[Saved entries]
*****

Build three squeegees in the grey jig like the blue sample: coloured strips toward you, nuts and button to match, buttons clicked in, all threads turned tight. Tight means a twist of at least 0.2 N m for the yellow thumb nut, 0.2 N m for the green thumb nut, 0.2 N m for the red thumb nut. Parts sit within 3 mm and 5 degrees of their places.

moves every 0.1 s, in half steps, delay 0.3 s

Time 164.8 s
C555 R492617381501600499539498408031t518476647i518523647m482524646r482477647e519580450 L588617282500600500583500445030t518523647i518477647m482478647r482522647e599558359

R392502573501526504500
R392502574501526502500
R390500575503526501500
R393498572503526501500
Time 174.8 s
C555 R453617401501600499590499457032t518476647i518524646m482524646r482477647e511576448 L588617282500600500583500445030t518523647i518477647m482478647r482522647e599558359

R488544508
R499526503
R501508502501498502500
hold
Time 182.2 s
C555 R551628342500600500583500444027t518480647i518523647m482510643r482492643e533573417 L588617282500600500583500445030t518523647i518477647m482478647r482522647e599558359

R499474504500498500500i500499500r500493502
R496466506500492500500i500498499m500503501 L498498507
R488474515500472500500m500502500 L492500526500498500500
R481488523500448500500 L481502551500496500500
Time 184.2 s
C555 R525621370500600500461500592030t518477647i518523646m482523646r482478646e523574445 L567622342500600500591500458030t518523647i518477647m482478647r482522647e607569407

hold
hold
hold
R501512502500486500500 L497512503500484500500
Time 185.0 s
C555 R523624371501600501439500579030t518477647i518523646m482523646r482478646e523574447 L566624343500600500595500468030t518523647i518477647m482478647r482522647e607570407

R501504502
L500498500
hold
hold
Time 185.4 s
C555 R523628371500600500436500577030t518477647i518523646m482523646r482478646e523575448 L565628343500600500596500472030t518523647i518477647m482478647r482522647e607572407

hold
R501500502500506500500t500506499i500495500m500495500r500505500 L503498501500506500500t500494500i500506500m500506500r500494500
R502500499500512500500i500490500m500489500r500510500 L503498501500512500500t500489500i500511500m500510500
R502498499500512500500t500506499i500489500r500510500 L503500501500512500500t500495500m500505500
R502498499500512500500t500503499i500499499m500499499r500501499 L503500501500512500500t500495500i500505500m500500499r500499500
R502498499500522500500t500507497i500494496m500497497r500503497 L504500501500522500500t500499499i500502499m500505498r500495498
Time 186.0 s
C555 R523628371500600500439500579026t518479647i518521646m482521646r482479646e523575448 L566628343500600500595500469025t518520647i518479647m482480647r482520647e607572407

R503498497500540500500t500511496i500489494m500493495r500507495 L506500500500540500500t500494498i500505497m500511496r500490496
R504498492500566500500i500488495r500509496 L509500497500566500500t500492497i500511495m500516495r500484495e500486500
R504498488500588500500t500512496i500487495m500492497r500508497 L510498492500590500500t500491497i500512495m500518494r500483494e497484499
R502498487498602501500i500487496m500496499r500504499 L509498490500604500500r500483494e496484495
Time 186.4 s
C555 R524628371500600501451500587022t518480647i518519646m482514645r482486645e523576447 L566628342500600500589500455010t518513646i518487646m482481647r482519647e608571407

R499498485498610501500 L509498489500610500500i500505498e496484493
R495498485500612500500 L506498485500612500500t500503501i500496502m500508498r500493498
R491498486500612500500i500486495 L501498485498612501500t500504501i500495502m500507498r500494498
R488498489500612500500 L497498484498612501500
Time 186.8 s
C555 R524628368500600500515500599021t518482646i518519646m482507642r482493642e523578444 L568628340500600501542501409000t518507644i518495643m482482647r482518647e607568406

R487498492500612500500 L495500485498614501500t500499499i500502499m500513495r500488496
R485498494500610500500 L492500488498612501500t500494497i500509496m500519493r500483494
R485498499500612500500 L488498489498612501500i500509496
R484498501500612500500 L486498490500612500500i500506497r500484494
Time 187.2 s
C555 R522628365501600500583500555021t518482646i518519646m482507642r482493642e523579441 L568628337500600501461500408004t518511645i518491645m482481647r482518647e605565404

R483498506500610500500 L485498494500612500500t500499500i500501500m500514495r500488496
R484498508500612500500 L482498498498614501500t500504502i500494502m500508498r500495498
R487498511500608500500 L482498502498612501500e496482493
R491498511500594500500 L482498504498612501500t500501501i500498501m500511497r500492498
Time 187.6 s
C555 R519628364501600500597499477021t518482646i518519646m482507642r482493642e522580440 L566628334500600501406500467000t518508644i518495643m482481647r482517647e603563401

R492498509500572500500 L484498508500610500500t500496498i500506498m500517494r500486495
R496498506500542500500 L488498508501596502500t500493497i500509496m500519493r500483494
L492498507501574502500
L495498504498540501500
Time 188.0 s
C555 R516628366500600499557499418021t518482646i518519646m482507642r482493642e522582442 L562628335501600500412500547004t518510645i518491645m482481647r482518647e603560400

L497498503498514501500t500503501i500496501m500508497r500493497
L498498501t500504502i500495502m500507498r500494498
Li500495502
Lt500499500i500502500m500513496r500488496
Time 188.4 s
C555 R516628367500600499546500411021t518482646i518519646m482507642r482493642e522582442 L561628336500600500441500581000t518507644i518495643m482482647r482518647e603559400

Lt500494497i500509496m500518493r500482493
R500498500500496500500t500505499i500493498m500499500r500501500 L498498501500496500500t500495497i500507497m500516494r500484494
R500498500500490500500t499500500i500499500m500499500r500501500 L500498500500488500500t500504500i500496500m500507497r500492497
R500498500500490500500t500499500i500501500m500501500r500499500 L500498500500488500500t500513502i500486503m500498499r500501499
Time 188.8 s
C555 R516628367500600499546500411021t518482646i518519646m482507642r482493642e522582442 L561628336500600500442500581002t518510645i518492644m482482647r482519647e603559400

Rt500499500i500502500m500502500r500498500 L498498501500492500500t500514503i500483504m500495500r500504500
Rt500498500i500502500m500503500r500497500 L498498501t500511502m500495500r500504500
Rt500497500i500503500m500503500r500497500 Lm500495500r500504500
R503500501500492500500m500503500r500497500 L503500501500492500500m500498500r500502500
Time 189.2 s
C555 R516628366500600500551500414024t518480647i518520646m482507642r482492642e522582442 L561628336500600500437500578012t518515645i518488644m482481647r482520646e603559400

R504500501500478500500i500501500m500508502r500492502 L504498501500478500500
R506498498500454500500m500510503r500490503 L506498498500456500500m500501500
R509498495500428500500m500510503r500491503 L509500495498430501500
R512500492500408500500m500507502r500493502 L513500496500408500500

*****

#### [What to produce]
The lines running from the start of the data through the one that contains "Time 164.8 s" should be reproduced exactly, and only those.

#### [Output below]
Build three squeegees in the grey jig like the blue sample: coloured strips toward you, nuts and button to match, buttons clicked in, all threads turned tight. Tight means a twist of at least 0.2 N m for the yellow thumb nut, 0.2 N m for the green thumb nut, 0.2 N m for the red thumb nut. Parts sit within 3 mm and 5 degrees of their places.

moves every 0.1 s, in half steps, delay 0.3 s

Time 164.8 s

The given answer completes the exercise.